A pedido da responsável pela organização do evento anual Semana da Leitura, o tema foi o do Acordo Ortográfico. E como a turma que iria assistir à nossa apresentação já tinha aprendido, com a professora de Português, quais são as mudanças implicadas, optámos por levar-lhes alguns exercícios que suscitassem dúvidas e os nossos esclarecimentos.
A sessão correu bem, os meninos e meninas do 5.º ano estiveram extremamente atentos e foram muito participativos.
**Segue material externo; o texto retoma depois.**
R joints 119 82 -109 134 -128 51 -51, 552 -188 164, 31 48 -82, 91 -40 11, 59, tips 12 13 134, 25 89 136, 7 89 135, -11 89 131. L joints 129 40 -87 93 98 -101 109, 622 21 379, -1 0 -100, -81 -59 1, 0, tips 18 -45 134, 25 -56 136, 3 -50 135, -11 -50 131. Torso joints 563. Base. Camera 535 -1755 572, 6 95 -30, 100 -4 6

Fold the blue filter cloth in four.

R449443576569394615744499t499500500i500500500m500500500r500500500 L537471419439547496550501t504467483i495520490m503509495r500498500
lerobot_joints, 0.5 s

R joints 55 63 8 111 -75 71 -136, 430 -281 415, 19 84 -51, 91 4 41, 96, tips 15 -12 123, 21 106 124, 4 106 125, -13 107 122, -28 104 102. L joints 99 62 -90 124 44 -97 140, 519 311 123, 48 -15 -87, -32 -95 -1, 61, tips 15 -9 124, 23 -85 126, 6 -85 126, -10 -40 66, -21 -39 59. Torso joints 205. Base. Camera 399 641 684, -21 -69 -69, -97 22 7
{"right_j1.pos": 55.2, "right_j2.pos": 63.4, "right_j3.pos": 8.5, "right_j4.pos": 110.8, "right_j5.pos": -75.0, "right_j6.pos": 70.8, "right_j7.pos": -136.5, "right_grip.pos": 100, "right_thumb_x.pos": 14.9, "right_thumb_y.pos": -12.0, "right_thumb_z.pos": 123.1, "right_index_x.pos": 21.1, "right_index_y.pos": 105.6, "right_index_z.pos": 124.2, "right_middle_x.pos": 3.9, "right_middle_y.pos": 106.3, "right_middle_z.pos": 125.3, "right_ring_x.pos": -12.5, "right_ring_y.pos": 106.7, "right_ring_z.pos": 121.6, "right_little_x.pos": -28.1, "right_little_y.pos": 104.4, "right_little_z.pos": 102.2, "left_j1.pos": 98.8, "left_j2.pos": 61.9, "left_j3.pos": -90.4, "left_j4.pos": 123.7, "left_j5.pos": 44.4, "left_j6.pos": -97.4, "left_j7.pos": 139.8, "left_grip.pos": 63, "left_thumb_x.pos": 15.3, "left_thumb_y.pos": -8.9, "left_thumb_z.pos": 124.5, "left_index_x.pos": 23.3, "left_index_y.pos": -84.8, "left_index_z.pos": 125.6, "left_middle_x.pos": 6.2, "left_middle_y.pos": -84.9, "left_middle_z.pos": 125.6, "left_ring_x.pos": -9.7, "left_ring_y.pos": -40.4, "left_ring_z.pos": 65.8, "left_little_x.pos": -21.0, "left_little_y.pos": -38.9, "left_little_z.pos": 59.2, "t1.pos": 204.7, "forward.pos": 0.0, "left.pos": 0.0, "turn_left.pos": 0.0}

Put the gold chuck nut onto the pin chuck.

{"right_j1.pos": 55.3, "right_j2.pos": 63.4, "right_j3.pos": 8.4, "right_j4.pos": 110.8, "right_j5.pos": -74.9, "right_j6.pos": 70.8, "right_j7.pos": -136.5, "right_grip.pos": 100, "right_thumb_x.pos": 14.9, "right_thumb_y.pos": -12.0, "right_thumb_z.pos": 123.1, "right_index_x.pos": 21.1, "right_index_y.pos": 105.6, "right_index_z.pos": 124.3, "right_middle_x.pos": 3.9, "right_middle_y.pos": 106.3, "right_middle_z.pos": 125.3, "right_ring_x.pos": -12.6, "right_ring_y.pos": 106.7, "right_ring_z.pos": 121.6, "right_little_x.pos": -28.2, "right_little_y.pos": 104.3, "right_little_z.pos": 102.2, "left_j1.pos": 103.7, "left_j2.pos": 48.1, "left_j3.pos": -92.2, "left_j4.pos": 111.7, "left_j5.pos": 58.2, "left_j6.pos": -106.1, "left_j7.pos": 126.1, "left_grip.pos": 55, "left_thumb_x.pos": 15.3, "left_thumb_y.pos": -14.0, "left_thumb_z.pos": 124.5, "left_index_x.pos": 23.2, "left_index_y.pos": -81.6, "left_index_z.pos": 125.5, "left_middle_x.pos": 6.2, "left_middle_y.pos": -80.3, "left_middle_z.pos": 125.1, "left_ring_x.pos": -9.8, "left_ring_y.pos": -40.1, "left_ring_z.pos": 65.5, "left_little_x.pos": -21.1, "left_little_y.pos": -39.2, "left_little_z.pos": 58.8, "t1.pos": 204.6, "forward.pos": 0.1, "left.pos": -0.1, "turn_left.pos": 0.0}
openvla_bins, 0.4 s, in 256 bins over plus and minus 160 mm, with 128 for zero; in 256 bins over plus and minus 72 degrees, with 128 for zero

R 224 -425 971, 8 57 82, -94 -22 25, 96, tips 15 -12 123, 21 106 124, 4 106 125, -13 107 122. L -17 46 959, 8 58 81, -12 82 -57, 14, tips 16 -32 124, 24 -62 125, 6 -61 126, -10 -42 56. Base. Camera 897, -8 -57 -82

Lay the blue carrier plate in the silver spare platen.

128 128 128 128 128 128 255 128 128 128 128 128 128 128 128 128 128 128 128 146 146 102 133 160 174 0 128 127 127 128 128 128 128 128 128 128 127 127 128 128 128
As perplexidades foram surgindo e os porquês começaram a fazer-se ouvir. A cada regra que enunciávamos, para a eliminação de acentos ou para a utilização do hífen, surgia, de imediato, a excepção evidente e desconcertante. No final, e propositadamente, mostrámos-lhes um texto escrito numa grafia pós-acordo que, em vez de ser una e inequívoca, era escandalosamente mista e incompatível: uma "salada" de português europeu e português do Brasil.  A ideia era que percebessem que, apesar de tudo, o Acordo não nos obriga a nós a escrever "brasileiro" nem aos brasileiros a escrever conforme a grafia de Portugal. A certa altura, uma professora pergunta: «então se eu escrever "perspectiva" estarei a cometer um erro ou não?». Explicámos que em Portugal perspectiva não é aconselhado, ao passo que no Brasil é a grafia certa, pois lá pronuncia-se o [k] antes do t. «E se eu estiver no meio do Atlântico?», brincou ela.
E eu tive vontade de nunca mais me dispor a prestar esclarecimentos sobre um absurdo.

05 março 2012

Desafio linguístico

Existe alguma incorreção na frase que se segue?

«A maioria dos adeptos benfiquistas saiu do estádio com a moral em baixo!»